Urania replied, "Whatever reason brings you here, to see our home, goddess, you are dear to our hearts. But the tale is true: Pegasus is the source of our fountain," and she led her to the sacred waters. Pallas, having looked in wonder, for a long time, at this stream, made by the blow of the horse's hoof, gazed around her at the groves of ancient trees, the caves, and the grass, embroidered with innumerable flowers, and said that the daughters of Mnemosyne were equally happy in their home and their pursuits. At which one of the sisters answered, 'O, Tritonia, who would have been one of our choir, if your virtues had not formed you for greater things, what you say is true, and you rightly approve our arts and our haunts. Our life is happy, if only it were safe. But (nothing is sacred to the wicked), all things frighten virgin minds. Dread Pyreneus's destruction is in front of my eyes, and my mind has not yet recovered fully.
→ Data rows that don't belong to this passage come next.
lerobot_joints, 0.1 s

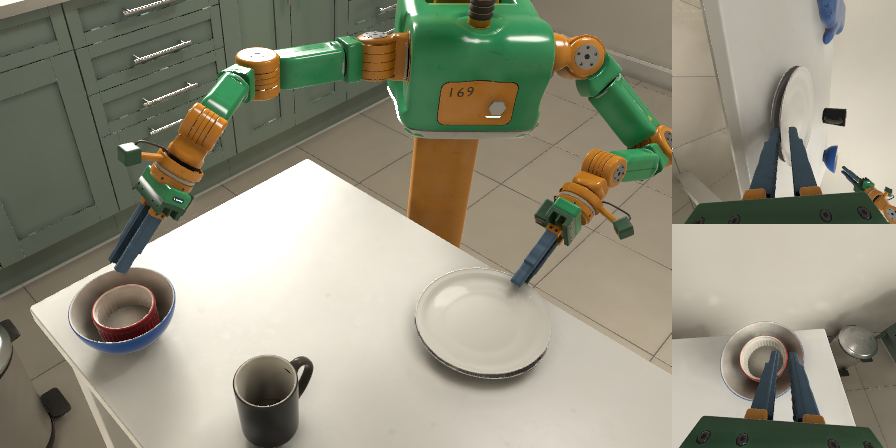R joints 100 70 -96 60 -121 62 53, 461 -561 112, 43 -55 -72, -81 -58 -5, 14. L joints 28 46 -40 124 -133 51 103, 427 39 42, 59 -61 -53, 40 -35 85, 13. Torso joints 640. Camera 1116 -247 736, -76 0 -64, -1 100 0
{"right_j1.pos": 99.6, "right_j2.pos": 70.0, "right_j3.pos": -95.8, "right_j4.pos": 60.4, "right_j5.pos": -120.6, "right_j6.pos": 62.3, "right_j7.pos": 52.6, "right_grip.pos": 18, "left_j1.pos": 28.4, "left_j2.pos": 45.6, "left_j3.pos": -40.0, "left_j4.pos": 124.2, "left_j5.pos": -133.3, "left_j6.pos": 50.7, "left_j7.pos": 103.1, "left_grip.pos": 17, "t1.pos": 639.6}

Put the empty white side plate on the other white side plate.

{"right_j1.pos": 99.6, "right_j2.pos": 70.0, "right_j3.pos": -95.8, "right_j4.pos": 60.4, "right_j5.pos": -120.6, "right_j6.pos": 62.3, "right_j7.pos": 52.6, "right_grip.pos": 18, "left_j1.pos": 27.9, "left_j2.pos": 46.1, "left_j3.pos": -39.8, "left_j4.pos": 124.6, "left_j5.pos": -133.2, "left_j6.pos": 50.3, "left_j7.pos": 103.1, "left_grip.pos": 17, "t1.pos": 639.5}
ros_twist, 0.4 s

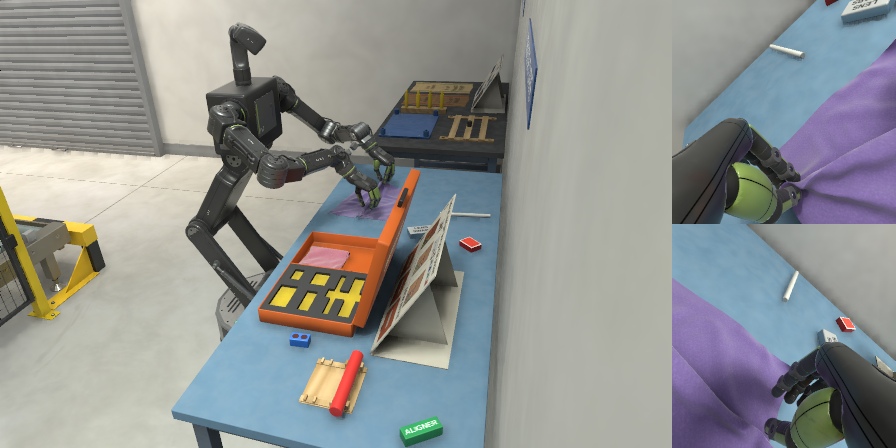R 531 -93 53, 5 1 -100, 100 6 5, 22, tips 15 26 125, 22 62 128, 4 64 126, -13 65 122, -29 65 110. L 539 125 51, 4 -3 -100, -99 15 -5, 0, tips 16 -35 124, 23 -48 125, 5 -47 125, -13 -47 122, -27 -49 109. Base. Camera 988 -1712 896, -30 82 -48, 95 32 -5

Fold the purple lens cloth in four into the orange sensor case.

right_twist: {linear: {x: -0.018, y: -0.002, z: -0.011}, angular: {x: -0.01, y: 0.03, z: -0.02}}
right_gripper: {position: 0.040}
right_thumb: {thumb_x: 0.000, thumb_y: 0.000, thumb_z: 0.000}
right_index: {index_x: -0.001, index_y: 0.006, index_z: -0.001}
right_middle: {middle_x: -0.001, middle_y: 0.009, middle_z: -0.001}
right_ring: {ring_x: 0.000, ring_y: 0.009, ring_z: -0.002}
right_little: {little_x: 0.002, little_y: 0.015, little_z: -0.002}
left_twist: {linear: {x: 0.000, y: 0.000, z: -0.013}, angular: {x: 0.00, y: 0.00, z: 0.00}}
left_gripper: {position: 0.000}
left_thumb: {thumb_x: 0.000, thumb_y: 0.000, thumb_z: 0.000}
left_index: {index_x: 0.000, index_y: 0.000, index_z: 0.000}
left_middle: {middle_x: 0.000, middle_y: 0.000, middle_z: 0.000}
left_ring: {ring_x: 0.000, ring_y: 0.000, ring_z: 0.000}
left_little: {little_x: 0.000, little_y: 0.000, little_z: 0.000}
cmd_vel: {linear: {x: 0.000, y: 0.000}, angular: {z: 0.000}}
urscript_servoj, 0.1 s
That fierce man had captured Daulis and the Phocian fields, with his Thracian warriors, and wrongly held the kingdom. We were heading for the shrine on Parnassus. He saw us going by, and his face showing apparent reverence for our divinity, he said (knowing us), "Mnemonides, wait, don't be afraid, I beg you, to shelter from the rain and the lowering skies," (it was raining): "The gods have often entered humbler homes." Responding to his words, and the weather, we gave the man our assent, and went into the entrance hall of the palace. The rain stopped, the north wind overcame the south, and the dark clouds fled from the clearing sky. We wished to go. Pyreneus closed the doors, and prepared for violence, and we escaped that only by taking to our wings. He stood on the highest summit, as if he would follow us, saying, "Whatever is your way, is also mine," and foolishly threw himself from the roof of the main tower. He fell headlong, breaking his skull, hammering the ground in dying, and staining the earth with his evil blood."